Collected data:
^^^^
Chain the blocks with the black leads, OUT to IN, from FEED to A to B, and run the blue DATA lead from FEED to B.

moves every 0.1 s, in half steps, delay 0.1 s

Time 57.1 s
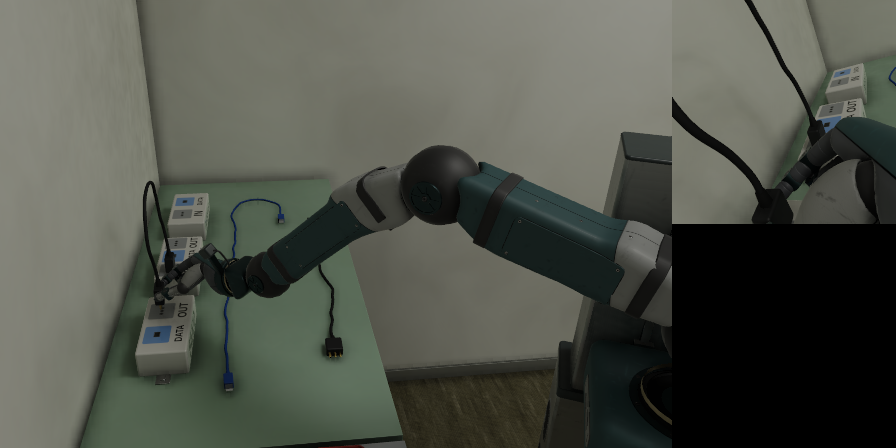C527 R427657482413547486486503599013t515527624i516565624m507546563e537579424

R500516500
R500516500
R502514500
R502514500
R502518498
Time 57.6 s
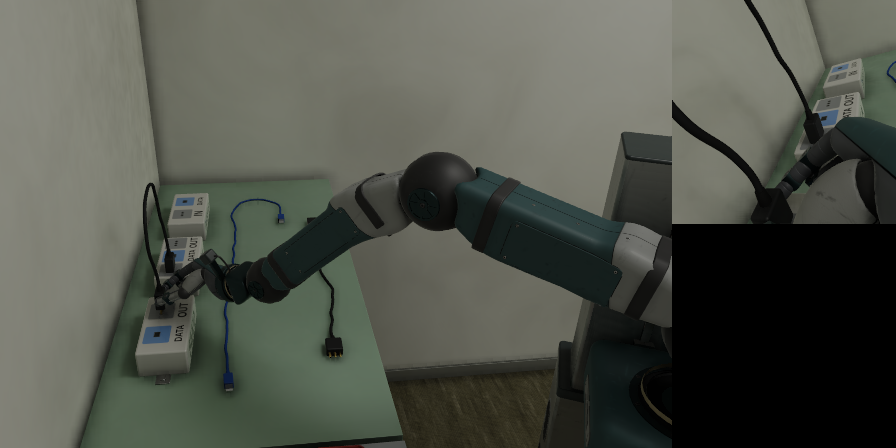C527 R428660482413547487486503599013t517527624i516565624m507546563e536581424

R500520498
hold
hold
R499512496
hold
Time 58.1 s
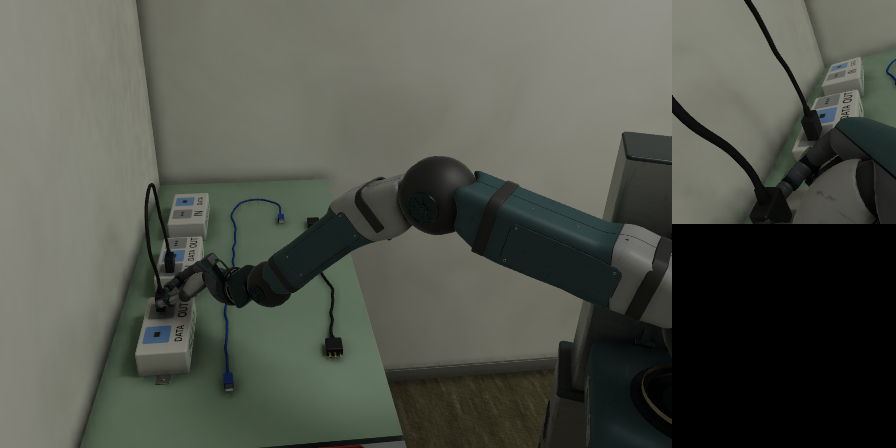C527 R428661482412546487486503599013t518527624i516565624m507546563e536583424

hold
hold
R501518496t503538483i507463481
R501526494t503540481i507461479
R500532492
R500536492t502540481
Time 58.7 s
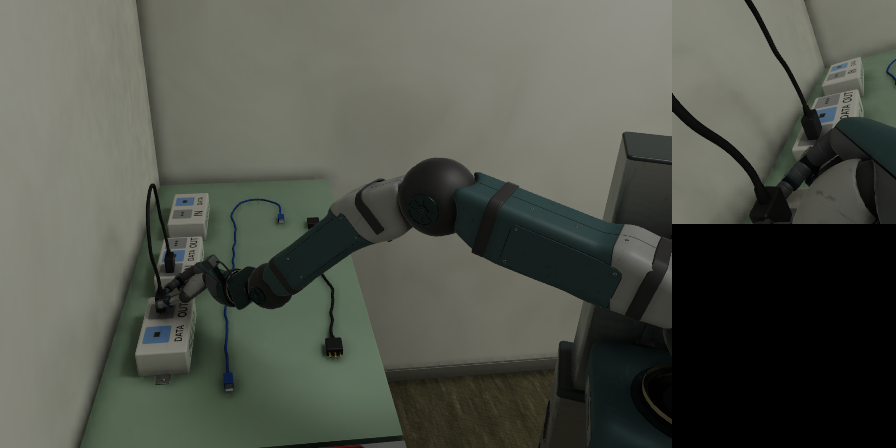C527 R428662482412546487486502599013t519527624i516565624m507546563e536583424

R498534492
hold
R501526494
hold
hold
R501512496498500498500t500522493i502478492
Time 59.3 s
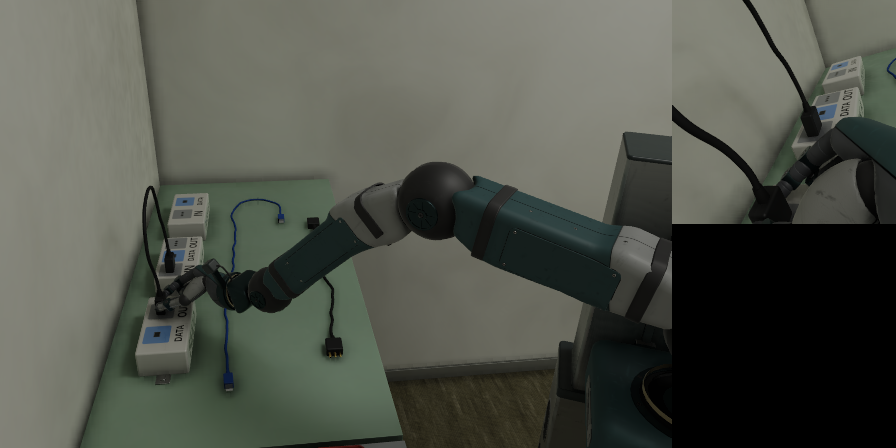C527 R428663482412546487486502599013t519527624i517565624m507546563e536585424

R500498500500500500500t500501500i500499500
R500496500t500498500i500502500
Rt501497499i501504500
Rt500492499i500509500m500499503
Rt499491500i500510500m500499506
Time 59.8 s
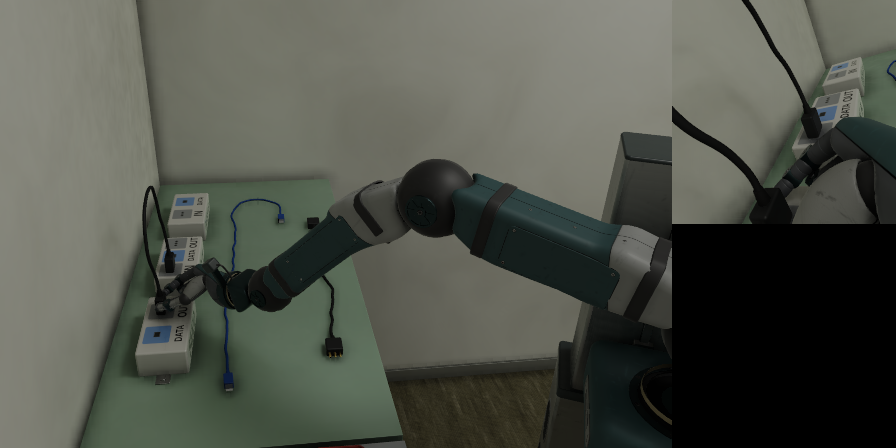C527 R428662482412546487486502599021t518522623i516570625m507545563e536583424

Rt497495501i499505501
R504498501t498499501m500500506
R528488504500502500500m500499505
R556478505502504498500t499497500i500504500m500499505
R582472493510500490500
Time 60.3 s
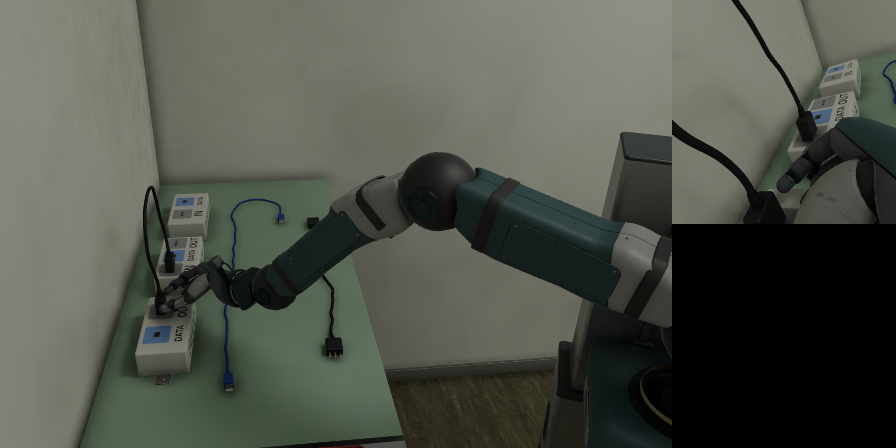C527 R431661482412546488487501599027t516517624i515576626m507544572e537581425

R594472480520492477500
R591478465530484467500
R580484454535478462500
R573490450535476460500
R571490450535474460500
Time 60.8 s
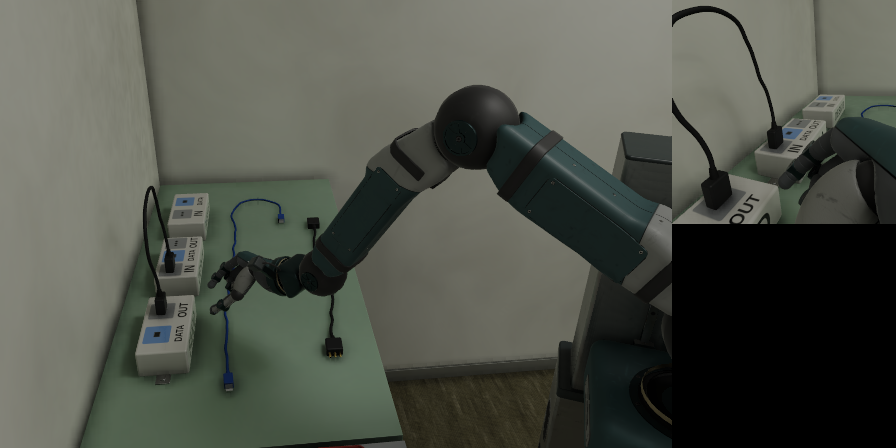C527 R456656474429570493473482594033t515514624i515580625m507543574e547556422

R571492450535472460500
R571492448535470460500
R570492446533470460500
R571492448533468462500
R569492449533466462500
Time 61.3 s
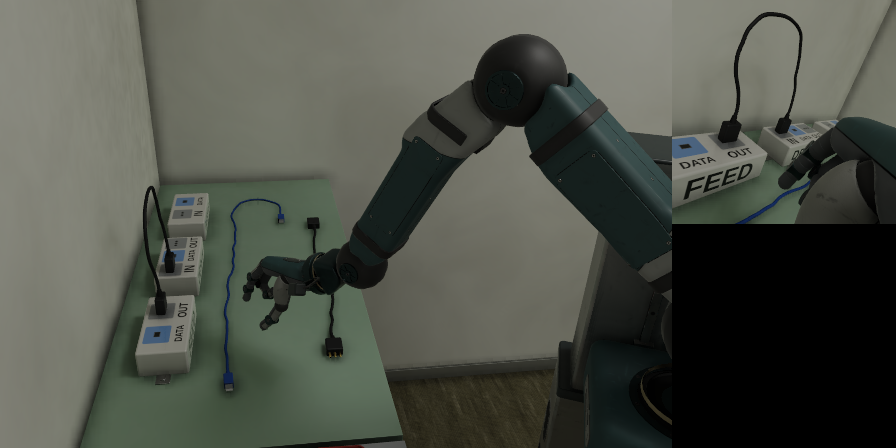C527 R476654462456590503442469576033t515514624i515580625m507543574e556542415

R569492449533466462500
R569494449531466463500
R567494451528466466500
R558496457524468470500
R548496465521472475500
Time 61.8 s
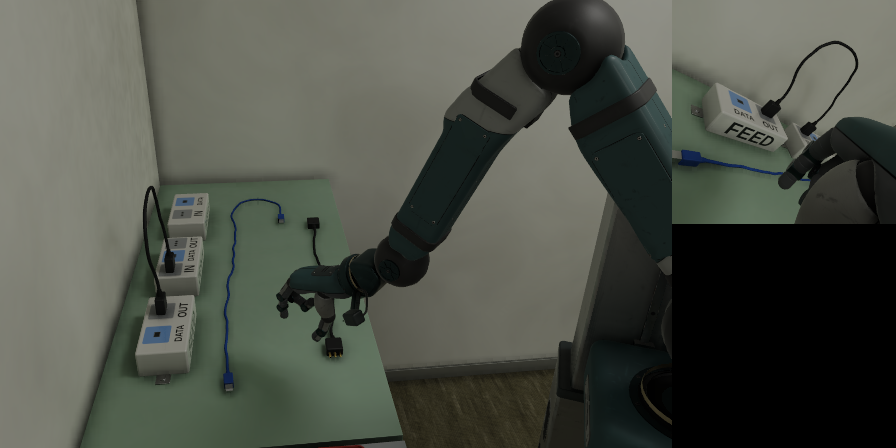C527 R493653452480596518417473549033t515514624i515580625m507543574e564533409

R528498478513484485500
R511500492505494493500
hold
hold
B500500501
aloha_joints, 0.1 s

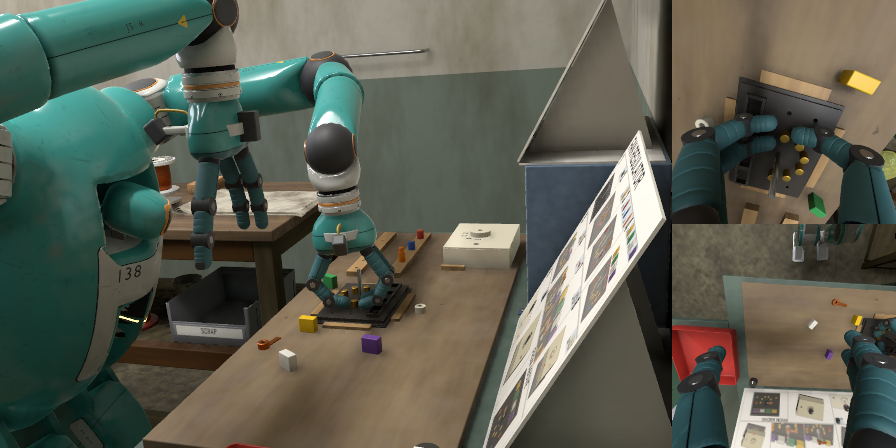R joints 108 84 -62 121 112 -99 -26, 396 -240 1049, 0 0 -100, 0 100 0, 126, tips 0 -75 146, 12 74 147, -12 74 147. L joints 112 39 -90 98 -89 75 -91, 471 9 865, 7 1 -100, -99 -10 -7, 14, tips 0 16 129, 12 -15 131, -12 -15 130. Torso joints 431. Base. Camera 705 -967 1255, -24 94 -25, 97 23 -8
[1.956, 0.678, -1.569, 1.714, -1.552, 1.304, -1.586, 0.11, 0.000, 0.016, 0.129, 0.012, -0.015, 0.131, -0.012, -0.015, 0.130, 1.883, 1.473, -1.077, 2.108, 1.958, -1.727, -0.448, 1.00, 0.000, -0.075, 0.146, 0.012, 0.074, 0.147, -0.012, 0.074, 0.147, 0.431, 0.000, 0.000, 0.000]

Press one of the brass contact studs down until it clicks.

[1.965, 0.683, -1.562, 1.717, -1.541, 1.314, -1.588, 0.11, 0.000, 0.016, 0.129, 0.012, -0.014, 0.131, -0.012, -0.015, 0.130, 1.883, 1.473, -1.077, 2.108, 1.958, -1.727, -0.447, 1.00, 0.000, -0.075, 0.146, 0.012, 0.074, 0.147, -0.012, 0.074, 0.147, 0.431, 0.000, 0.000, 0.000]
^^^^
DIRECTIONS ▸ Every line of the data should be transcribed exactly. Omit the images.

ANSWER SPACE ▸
Chain the blocks with the black leads, OUT to IN, from FEED to A to B, and run the blue DATA lead from FEED to B.

moves every 0.1 s, in half steps, delay 0.1 s

Time 57.1 s
C527 R427657482413547486486503599013t515527624i516565624m507546563e537579424

R500516500
R500516500
R502514500
R502514500
R502518498
Time 57.6 s
C527 R428660482413547487486503599013t517527624i516565624m507546563e536581424

R500520498
hold
hold
R499512496
hold
Time 58.1 s
C527 R428661482412546487486503599013t518527624i516565624m507546563e536583424

hold
hold
R501518496t503538483i507463481
R501526494t503540481i507461479
R500532492
R500536492t502540481
Time 58.7 s
C527 R428662482412546487486502599013t519527624i516565624m507546563e536583424

R498534492
hold
R501526494
hold
hold
R501512496498500498500t500522493i502478492
Time 59.3 s
C527 R428663482412546487486502599013t519527624i517565624m507546563e536585424

R500498500500500500500t500501500i500499500
R500496500t500498500i500502500
Rt501497499i501504500
Rt500492499i500509500m500499503
Rt499491500i500510500m500499506
Time 59.8 s
C527 R428662482412546487486502599021t518522623i516570625m507545563e536583424

Rt497495501i499505501
R504498501t498499501m500500506
R528488504500502500500m500499505
R556478505502504498500t499497500i500504500m500499505
R582472493510500490500
Time 60.3 s
C527 R431661482412546488487501599027t516517624i515576626m507544572e537581425

R594472480520492477500
R591478465530484467500
R580484454535478462500
R573490450535476460500
R571490450535474460500
Time 60.8 s
C527 R456656474429570493473482594033t515514624i515580625m507543574e547556422

R571492450535472460500
R571492448535470460500
R570492446533470460500
R571492448533468462500
R569492449533466462500
Time 61.3 s
C527 R476654462456590503442469576033t515514624i515580625m507543574e556542415

R569492449533466462500
R569494449531466463500
R567494451528466466500
R558496457524468470500
R548496465521472475500
Time 61.8 s
C527 R493653452480596518417473549033t515514624i515580625m507543574e564533409

R528498478513484485500
R511500492505494493500
hold
hold
B500500501
aloha_joints, 0.1 s

R joints 108 84 -62 121 112 -99 -26, 396 -240 1049, 0 0 -100, 0 100 0, 126, tips 0 -75 146, 12 74 147, -12 74 147. L joints 112 39 -90 98 -89 75 -91, 471 9 865, 7 1 -100, -99 -10 -7, 14, tips 0 16 129, 12 -15 131, -12 -15 130. Torso joints 431. Base. Camera 705 -967 1255, -24 94 -25, 97 23 -8
[1.956, 0.678, -1.569, 1.714, -1.552, 1.304, -1.586, 0.11, 0.000, 0.016, 0.129, 0.012, -0.015, 0.131, -0.012, -0.015, 0.130, 1.883, 1.473, -1.077, 2.108, 1.958, -1.727, -0.448, 1.00, 0.000, -0.075, 0.146, 0.012, 0.074, 0.147, -0.012, 0.074, 0.147, 0.431, 0.000, 0.000, 0.000]

Press one of the brass contact studs down until it clicks.

[1.965, 0.683, -1.562, 1.717, -1.541, 1.314, -1.588, 0.11, 0.000, 0.016, 0.129, 0.012, -0.014, 0.131, -0.012, -0.015, 0.130, 1.883, 1.473, -1.077, 2.108, 1.958, -1.727, -0.447, 1.00, 0.000, -0.075, 0.146, 0.012, 0.074, 0.147, -0.012, 0.074, 0.147, 0.431, 0.000, 0.000, 0.000]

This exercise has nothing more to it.